A new theory of bubble stability: Implications for nanobubbles at surfaces and in bulk solution*

Nanobubbles on hydrophobic surfaces can be imaged using Atomic Force Microscopy and are implicated in the very long-range attraction measured between hydrophobic surfaces. However, the widely accepted theory of bubble dissolution predicts that small bubbles under the influence of Laplace pressure should rapidly dissolve resulting in bubble lifetimes of less than a second.\footnote{Epstein, P. S.; Plesset, M. S., \textit{Journal of Chemical Physics }\textbf{1950,} \textit{18} (11), 1505-1509.} Such short lifetimes should preclude nanobubbles from having an effect on surface force measurements or being observed by AFM,\footnote{Ljunggren, S.; Eriksson, J. C., \textit{Colloids and Surfaces a-Physicochemical and Engineering Aspects }\textbf{1997,} \textit{130}, 151-155.} yet nanobubbles are readily observed by AFM and widely implicated in force measurements between hydrophobic surfaces.
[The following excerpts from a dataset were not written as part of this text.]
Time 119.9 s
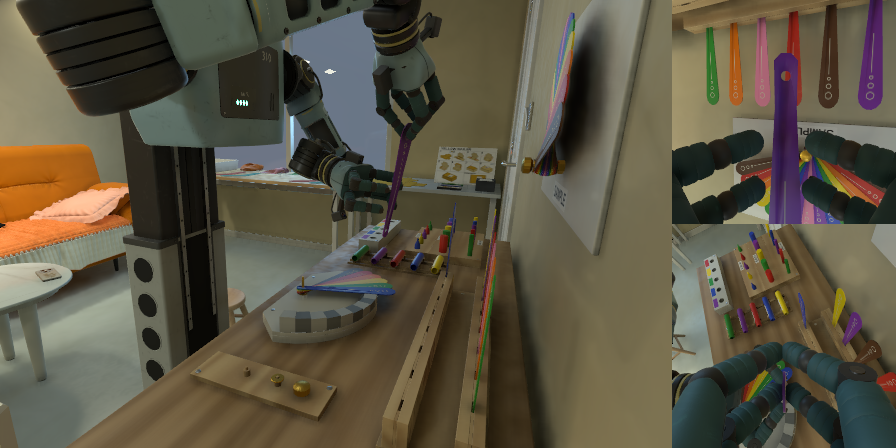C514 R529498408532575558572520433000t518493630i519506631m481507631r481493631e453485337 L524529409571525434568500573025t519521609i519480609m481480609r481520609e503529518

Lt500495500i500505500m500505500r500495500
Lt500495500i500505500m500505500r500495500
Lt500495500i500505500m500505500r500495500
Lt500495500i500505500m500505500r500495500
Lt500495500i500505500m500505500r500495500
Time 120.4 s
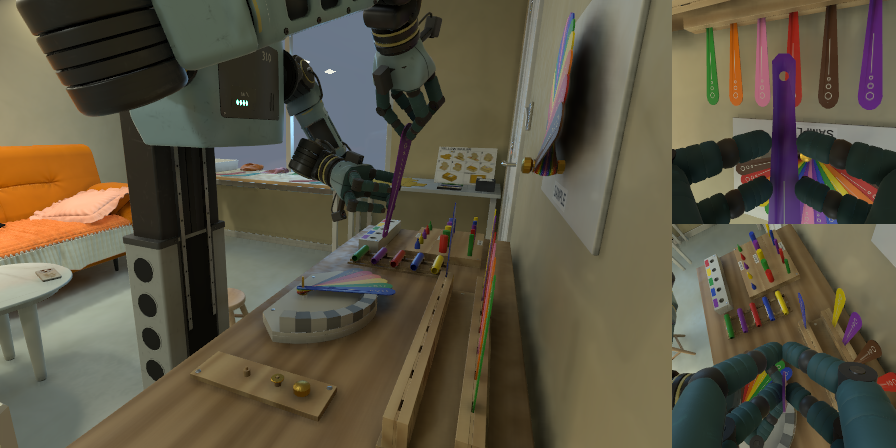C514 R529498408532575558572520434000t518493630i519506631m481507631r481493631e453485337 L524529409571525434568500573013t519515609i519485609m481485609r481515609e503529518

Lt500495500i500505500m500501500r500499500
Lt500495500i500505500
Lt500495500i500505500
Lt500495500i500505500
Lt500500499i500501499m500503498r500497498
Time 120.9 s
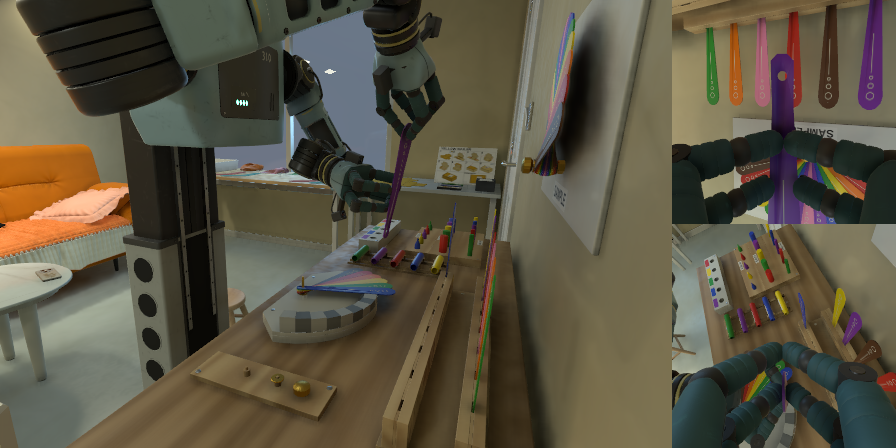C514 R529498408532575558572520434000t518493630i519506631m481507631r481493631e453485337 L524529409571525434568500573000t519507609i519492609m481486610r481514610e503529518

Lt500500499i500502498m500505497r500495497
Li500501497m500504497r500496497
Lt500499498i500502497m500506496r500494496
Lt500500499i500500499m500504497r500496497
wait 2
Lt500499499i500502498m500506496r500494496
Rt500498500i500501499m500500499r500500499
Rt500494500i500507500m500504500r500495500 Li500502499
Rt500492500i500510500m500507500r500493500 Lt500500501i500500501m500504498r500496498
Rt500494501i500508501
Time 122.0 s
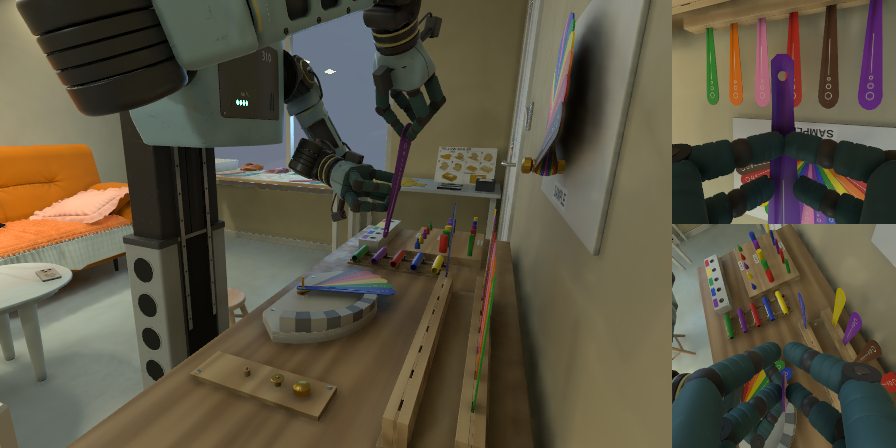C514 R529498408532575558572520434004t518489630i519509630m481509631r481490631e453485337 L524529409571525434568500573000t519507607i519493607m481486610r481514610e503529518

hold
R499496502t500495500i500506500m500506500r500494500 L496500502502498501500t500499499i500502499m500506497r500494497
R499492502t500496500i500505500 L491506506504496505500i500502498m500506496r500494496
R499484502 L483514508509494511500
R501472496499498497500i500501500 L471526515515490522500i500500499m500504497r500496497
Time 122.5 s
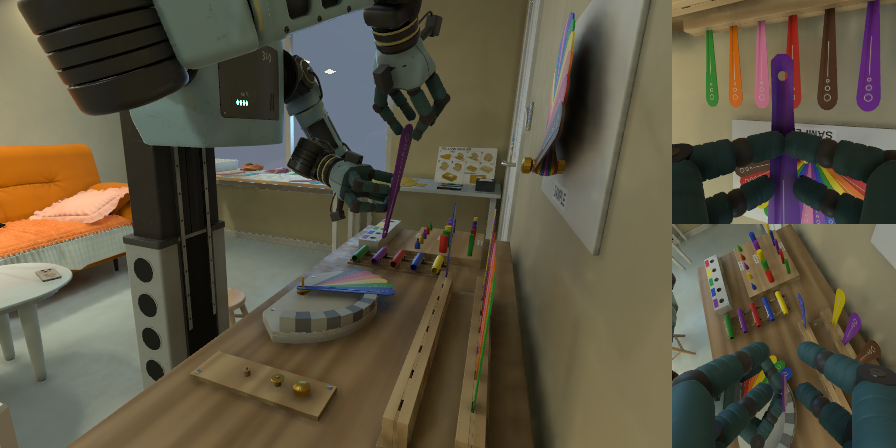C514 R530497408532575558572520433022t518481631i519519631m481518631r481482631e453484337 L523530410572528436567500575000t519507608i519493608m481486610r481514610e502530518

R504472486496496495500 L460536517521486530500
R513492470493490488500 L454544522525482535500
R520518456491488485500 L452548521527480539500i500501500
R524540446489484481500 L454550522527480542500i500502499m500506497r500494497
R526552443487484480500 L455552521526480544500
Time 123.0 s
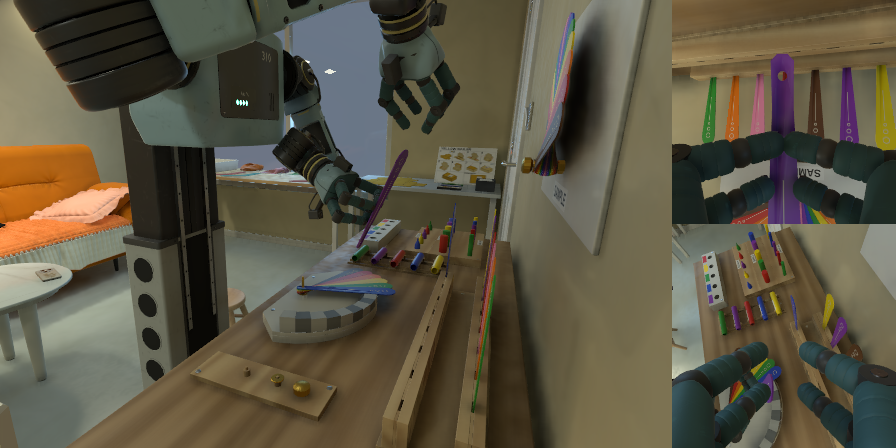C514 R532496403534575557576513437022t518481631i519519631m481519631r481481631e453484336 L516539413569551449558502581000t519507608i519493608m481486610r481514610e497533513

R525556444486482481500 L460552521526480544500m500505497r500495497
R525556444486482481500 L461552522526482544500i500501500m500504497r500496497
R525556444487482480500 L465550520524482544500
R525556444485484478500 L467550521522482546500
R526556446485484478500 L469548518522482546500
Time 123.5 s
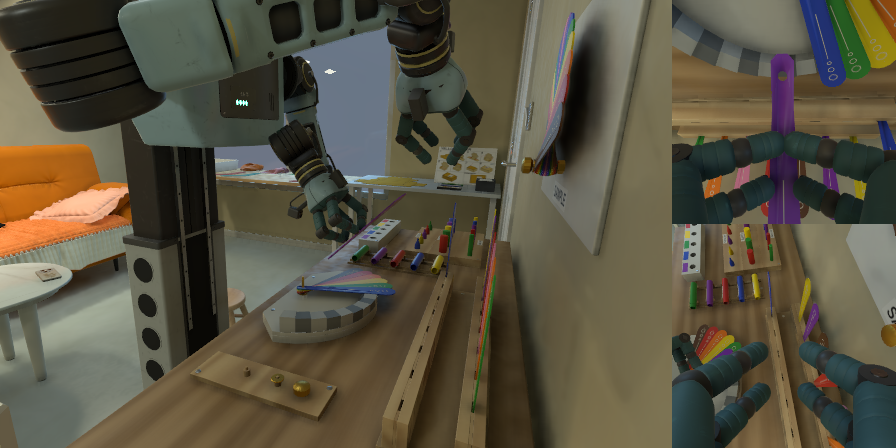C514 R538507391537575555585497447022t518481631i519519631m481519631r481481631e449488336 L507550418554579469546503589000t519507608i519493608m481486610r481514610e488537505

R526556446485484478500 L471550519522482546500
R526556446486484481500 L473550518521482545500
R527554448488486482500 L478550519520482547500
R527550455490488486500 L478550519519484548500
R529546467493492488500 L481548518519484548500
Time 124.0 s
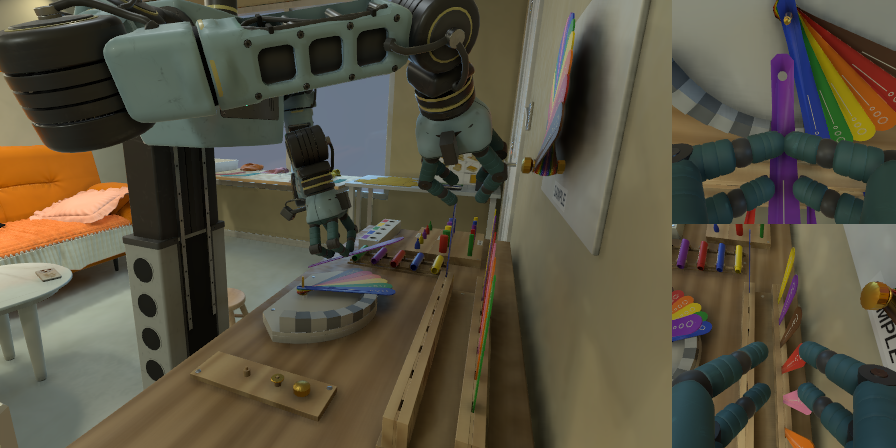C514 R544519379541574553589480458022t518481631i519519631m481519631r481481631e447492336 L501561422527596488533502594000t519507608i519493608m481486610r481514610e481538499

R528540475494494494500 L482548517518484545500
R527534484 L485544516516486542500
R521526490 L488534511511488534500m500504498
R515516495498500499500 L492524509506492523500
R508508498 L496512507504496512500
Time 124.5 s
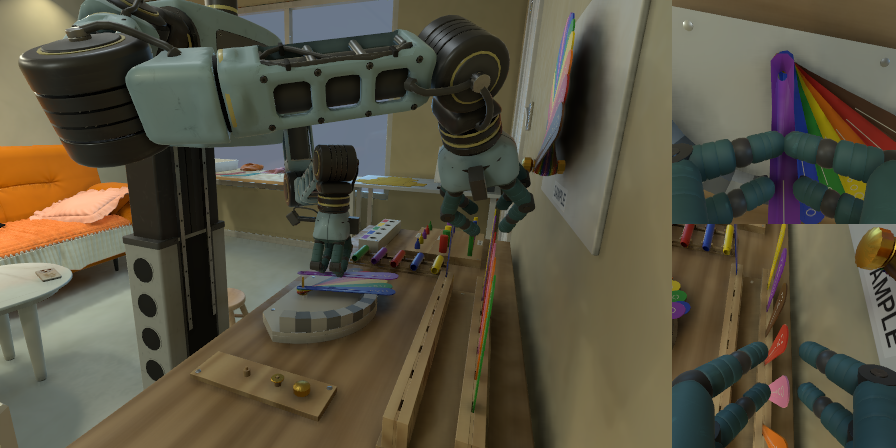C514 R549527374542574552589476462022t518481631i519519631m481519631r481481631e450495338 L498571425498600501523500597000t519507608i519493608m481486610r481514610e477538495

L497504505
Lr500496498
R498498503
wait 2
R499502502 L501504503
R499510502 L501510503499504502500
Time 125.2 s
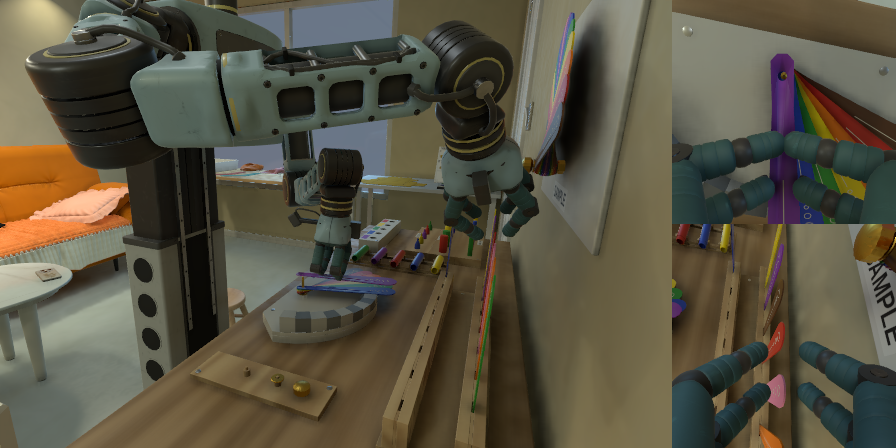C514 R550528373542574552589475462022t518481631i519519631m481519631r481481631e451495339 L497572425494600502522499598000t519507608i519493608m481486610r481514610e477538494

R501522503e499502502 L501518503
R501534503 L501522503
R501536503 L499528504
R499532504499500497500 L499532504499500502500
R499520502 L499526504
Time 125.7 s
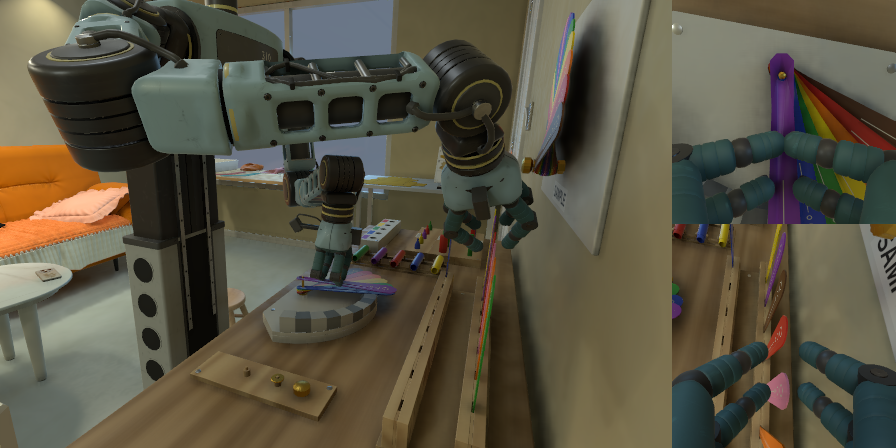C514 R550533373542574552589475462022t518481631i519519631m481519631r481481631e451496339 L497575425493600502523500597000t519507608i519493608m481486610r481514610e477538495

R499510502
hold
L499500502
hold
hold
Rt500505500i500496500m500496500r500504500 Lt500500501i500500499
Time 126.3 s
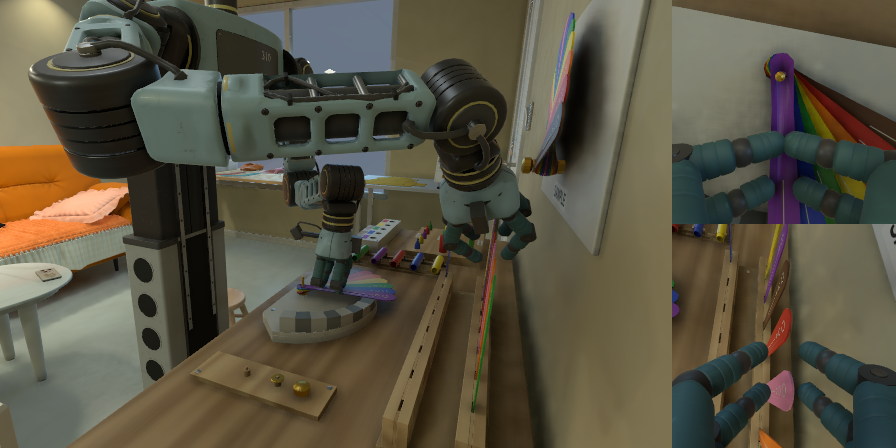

This has led to a number of attempts at describing their unexpected stability, though no explanation is currently widely accepted. Additionally, nanobubbles have contact angles substantially greater (measured through the more dense liquid phase) than the equivalent macroscopic contact angle. It is clear that nanobubbles at surfaces pose a number of problems that are yet to be resolved. Additionally, recent reports of long-lived nanobubbles in bulk solution add to the mystery. Here we present a new theory describing the stability of nanobubbles. We calculate their lifetimes as a function of gas supersaturation and explain the long lifetimes observed. The same theory predicts that bulk nanobubbles should be stable under certain circumstances. Further, in an extension of this work we explain the difference in contact angle between the nanoscopic and macroscopic measurements and describe in detail the process by which nanobubbles are formed during solvent exchange. Experimental evidence is presented supporting this new approach and showing that this theoretical framework has parallels in other nucleated systems.